This module is published by NCPEA Press and is presented as an NCPEA/Connexions publication. Each chapter has been peer-reviewed, accepted, and endorsed by the National Council of Professors of Educational Administration (NCPEA) as a significant contribution to the scholarship and practice of education administration. Formatted and edited in Connexions by Theodore Creighton and Brad Bizzell, Virginia Tech and Janet Tareilo, Stephen F. Austin State University.
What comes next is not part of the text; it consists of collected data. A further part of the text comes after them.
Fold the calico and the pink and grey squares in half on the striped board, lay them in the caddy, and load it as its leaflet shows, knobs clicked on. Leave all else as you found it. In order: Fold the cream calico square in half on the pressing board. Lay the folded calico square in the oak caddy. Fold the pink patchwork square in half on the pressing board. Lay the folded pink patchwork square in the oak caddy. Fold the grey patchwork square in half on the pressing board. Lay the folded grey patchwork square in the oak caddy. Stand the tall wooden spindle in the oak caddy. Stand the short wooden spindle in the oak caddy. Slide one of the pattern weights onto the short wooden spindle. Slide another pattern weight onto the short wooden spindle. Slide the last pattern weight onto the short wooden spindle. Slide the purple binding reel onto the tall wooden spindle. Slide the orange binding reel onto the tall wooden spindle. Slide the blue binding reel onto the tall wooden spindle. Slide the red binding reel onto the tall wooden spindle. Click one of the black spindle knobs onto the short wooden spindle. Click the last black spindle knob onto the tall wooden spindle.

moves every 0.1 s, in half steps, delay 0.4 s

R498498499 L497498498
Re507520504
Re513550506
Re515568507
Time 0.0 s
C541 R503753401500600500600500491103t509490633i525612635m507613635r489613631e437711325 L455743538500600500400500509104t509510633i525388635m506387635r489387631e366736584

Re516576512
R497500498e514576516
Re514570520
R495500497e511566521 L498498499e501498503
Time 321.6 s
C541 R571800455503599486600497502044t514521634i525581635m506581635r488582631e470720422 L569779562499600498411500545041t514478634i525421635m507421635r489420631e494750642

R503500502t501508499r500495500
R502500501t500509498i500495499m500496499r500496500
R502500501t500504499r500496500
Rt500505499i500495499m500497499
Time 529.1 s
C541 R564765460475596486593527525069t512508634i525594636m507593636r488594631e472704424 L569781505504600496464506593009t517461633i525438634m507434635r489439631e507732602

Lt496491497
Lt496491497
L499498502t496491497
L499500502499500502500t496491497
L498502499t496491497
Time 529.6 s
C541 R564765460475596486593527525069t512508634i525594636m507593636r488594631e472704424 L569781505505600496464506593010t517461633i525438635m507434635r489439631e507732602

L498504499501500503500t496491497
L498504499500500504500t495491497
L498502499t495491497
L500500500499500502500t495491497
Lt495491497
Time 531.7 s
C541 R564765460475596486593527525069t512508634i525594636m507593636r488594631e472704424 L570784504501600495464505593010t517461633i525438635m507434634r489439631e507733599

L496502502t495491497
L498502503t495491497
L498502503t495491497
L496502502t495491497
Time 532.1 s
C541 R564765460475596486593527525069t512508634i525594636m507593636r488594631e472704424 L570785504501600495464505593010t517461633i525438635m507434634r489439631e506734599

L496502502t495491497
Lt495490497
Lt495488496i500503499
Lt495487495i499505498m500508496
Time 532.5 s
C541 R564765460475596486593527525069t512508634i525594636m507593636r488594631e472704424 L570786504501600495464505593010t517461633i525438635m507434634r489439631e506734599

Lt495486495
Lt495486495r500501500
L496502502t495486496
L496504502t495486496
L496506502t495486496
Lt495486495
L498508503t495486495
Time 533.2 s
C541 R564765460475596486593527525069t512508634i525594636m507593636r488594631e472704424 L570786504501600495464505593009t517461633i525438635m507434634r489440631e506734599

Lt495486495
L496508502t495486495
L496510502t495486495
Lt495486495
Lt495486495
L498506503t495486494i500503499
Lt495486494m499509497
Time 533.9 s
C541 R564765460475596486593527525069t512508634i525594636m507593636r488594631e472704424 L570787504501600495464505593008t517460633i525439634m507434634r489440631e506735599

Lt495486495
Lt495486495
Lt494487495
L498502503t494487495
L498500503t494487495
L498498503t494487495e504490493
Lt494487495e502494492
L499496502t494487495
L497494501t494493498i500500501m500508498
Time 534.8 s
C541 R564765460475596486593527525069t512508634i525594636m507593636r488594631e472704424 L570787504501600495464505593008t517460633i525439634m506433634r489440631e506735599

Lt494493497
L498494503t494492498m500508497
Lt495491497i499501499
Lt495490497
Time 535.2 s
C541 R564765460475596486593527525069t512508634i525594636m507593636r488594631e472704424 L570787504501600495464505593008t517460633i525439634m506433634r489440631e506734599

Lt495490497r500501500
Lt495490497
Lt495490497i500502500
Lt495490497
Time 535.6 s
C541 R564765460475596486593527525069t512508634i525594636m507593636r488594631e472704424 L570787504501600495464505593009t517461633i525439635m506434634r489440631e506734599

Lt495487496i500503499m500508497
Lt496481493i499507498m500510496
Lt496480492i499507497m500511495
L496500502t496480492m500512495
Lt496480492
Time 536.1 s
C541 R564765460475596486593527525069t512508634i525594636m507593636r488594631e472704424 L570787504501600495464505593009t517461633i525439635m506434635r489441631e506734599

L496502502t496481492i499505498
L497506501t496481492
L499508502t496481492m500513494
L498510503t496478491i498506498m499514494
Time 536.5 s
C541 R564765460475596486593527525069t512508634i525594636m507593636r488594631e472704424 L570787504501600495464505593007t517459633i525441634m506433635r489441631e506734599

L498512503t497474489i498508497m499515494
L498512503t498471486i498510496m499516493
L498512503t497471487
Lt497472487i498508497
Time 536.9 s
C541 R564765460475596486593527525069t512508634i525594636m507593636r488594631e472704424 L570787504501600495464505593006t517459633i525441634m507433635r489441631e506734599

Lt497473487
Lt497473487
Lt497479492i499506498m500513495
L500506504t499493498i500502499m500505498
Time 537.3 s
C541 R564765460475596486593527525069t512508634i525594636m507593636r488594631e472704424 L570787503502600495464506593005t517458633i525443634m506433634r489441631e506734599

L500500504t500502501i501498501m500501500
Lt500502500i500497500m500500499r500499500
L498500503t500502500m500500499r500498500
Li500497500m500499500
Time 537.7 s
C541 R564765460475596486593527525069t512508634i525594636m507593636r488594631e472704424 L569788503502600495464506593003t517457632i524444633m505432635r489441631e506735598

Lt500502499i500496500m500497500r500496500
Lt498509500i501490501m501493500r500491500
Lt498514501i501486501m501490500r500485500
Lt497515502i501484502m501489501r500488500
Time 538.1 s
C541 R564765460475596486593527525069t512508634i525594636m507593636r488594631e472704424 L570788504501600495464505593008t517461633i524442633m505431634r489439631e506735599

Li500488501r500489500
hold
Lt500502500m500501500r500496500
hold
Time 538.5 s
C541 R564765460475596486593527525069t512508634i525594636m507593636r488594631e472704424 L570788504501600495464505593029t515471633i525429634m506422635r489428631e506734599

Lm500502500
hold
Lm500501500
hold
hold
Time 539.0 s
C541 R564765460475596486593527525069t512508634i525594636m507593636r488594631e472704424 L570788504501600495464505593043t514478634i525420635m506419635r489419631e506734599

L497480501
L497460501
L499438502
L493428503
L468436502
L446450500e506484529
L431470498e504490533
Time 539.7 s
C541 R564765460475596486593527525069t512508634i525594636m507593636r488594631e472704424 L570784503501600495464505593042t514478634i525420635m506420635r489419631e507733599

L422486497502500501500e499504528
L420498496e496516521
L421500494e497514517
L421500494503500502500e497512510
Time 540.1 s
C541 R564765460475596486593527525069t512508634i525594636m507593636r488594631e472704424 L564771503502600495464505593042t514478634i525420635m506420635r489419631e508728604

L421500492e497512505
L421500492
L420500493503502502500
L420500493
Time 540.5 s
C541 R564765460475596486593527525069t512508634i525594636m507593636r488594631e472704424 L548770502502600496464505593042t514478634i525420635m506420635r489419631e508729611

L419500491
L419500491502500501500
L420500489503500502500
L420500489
Writing Up Your Descriptive Statistics

Author Information

  • John R. Slate is a Professor at Sam Houston State University where he teaches Basic and Advanced Statistics courses, as well as professional writing, to doctoral students in Educational Leadership and Counseling. His research interests lie in the use of educational databases, both state and national, to reform school practices. To date, he has chaired and/or served on over 100 doctoral student dissertation committees. Recently, Dr. Slate created a website, Writing and Statistical Help to assist students and faculty with both statistical assistance and in editing/writing their dissertations/theses and manuscripts.
  • Ana Rojas-LeBouef is a Literacy Specialist at the Reading Center at Sam Houston State University where she teaches developmental reading courses. She recently completed her doctoral degree in Reading, where she conducted a 16-year analysis of Texas statewide data regarding the achievement gap. Her research interests lie in examining the inequities in achievement among ethnic groups. Dr. Rojas-LeBouef also assists students and faculty in their writing and statistical needs on the Writing and Statistical website, Writing and Statistical Help

The following is an example of how to write up (in manuscript text) your descriptive statistics. This module is used with a larger Collection (Book) authored by John R. Slate and Ana Rojas-LeBouef from Sam Houston State University and available at: Calculating Basic Statistical Procedures in SPSS: A Self-Help and Practical Guide to Preparing Theses, Dissertations, and Manuscripts

  • Intelligence Test Scores of Students with Disabilities

Research Questions

The following research questions were addressed in this study: (a) Of the five groups of elementary school students in this study, which group had the most participants, which group had the second most participants, and which group had the fewest participants? How many participants comprised the total sample for this study?; (b) How did these students perform on the three scores of: Full Scale IQ, the Verbal IQ, the Performance IQ?; (c) To what extent were students’ scores normally distributed on the Full Scale IQ, the Verbal IQ, and the Performance IQ?; (d) How well or how poorly did the boys score on the Full Scale IQ, the Verbal IQ, and on the Performance IQ?; (e) How well or how poorly did the boys score on the Full Scale IQ, the Verbal IQ, and on the Performance IQ?; and (f) Without using the words statistically or significantly, compare girls’ scores with the boys’ scores.

Results

In this research investigation, the total number of participants was 1,789 students. Of the five groups of students whose scores were analyzed in this study, the largest group consisted of 702 students with listening disorders, with the second largest group being 605 students with a label of Other Health Impaired. The fewest participants were in the group of students with a label of Muscular Dystrophy (n = 275). For these five groups of students, students with muscular dystrophy obtained the highest scores on the Performance IQ (M = 92.66) and the lowest scores on the Full Scale IQ (M = 70.12). Readers are referred to Table 1 for the descriptive statistics concerning the IQ test scores.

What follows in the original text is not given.